Pas de doute: c'est du lourd, ça prend aux tripes et ça hante des heures après avoir lu, comme un alcool fort dont les arômes restent longtemps en bouche...

Je suis admiratif, parce que traiter de thèmes aussi sensibles relève souvent du funambulisme, et dans ton cas le texte est très bien maîtrisé, en suggérant l'horreur plutôt que de le brandir plus ou moins grossièrement sous le nez du lecteur. Du coup, on se retrouve forcément un peu dérangé, mais sans se sentir agressé.

Je ne vais pas répéter les commentaires que mes estimés co-lecteurs ont déjà rédigés et me contenterai de paresseusement les plussoyer. Néanmoins, je voudrais quand même relever un passage du texte qui m'a un peu sorti de ma lecture parce qu'il ne cadre pas, de mon point de vue, avec le reste:

J'ai mal, Lloyd, j'ai sangloté. Dis-moi où tu as mal. Je lui ai montré. Comme il avait fait pour chacune de mes plaies, il a mis sa tête entre mes jambes, et m'a embrassée pour faire partir la douleur.

Dans le reste du récit, tu évoques avec une certaine pudeur, presque de la délicatesse, la relation incestueuse de la narratrice et de son frère. Là, tout à coup, tu nous mets sous les yeux un épisode un peu trop explicite.
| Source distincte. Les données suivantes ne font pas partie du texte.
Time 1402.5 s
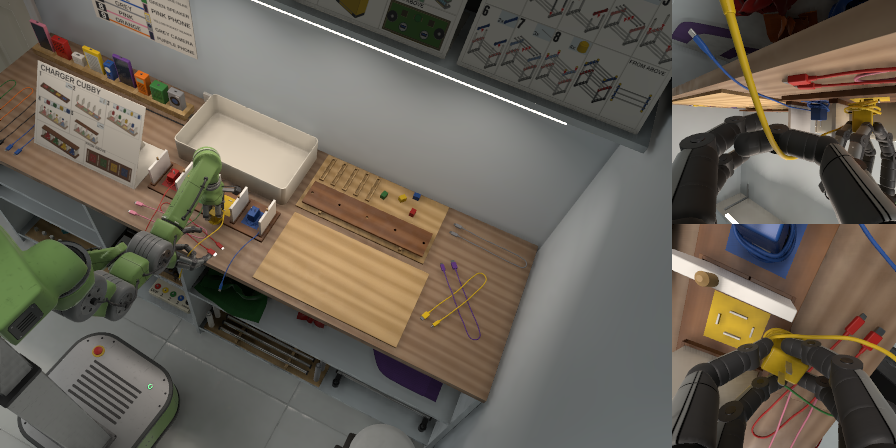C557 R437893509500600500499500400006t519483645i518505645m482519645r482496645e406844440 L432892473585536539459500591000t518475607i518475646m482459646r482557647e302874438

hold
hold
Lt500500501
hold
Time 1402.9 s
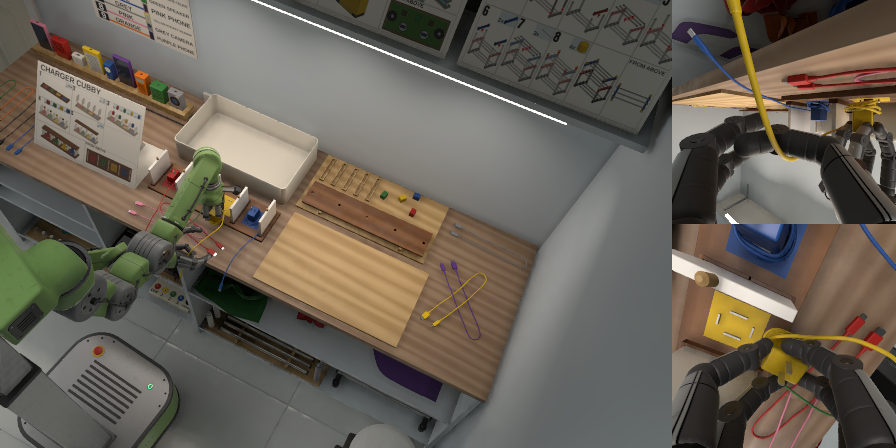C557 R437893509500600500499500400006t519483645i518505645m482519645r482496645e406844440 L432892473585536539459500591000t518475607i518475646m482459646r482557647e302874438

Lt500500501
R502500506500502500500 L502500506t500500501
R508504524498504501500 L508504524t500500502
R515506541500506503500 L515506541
Soyons bien d'accord: je ne veux pas jouer au puritain de service, je ne suis ni le shérif, ni Mrs Bergson :) mais bon, la narratrice vient quand même de se faire violer, et d'imaginer à ce moment son frère avec la tête entre ses jambes... Adieu jolie pudeur et délicatesse, là je trouve que ça devient tout à coup vraiment glauque, voire un peu crade, non? En plus, je ne trouve pas le "[il] m'a embrassée pour faire partir la douleur" très crédible.

Enfin, je suis assez d'accord avec Gage, qui a commenté de manière générale (pas cet épisode en particulier):

Citation de: gage
Et puis, et surtout, vu le propos, je trouve dommage que tu ne parviennes pas à lui faire exprimer l'amour qu'elle ressent pour son frère.
J'aurais vraiment adoré ressentir cette passion qu'elle a.

Ce qu'il dit ne m'avait pas autrement dérangé à la lecture du récit, sauf dans ce fameux passage, où j'ai quand même de la peine à ressentir la tendresse amoureuse du frère pour sa soeur...

Voilà, pour le reste, je trouve ce texte vraiment, vraiment bien.
« Modifié: 22 Février 2015 à 12:37:31 par algache »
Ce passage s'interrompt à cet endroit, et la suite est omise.